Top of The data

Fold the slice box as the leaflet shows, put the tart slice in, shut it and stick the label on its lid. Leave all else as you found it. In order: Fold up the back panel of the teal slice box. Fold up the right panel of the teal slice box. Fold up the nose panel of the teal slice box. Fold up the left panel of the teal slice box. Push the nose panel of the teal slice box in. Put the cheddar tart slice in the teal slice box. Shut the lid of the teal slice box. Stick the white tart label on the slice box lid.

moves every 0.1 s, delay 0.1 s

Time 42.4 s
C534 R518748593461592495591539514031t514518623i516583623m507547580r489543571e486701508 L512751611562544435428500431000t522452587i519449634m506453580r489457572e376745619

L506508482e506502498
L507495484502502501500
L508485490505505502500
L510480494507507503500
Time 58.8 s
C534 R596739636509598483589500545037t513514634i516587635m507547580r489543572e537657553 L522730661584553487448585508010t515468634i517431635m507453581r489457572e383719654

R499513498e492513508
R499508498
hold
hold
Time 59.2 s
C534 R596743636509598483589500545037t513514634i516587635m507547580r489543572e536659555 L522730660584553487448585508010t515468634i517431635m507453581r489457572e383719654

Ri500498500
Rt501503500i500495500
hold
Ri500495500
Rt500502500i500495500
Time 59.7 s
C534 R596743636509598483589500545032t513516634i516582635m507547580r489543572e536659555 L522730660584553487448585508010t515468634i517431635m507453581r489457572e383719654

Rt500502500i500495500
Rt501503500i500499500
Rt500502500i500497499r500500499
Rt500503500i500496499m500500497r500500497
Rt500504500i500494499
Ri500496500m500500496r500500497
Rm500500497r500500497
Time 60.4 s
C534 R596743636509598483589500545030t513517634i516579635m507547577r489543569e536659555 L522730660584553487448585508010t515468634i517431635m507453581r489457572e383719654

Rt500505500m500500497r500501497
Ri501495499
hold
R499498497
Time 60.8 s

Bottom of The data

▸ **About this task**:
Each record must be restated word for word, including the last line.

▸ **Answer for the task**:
Fold the slice box as the leaflet shows, put the tart slice in, shut it and stick the label on its lid. Leave all else as you found it. In order: Fold up the back panel of the teal slice box. Fold up the right panel of the teal slice box. Fold up the nose panel of the teal slice box. Fold up the left panel of the teal slice box. Push the nose panel of the teal slice box in. Put the cheddar tart slice in the teal slice box. Shut the lid of the teal slice box. Stick the white tart label on the slice box lid.

moves every 0.1 s, delay 0.1 s

Time 42.4 s
C534 R518748593461592495591539514031t514518623i516583623m507547580r489543571e486701508 L512751611562544435428500431000t522452587i519449634m506453580r489457572e376745619

L506508482e506502498
L507495484502502501500
L508485490505505502500
L510480494507507503500
Time 58.8 s
C534 R596739636509598483589500545037t513514634i516587635m507547580r489543572e537657553 L522730661584553487448585508010t515468634i517431635m507453581r489457572e383719654

R499513498e492513508
R499508498
hold
hold
Time 59.2 s
C534 R596743636509598483589500545037t513514634i516587635m507547580r489543572e536659555 L522730660584553487448585508010t515468634i517431635m507453581r489457572e383719654

Ri500498500
Rt501503500i500495500
hold
Ri500495500
Rt500502500i500495500
Time 59.7 s
C534 R596743636509598483589500545032t513516634i516582635m507547580r489543572e536659555 L522730660584553487448585508010t515468634i517431635m507453581r489457572e383719654

Rt500502500i500495500
Rt501503500i500499500
Rt500502500i500497499r500500499
Rt500503500i500496499m500500497r500500497
Rt500504500i500494499
Ri500496500m500500496r500500497
Rm500500497r500500497
Time 60.4 s
C534 R596743636509598483589500545030t513517634i516579635m507547577r489543569e536659555 L522730660584553487448585508010t515468634i517431635m507453581r489457572e383719654

Rt500505500m500500497r500501497
Ri501495499
hold
R499498497
Time 60.8 s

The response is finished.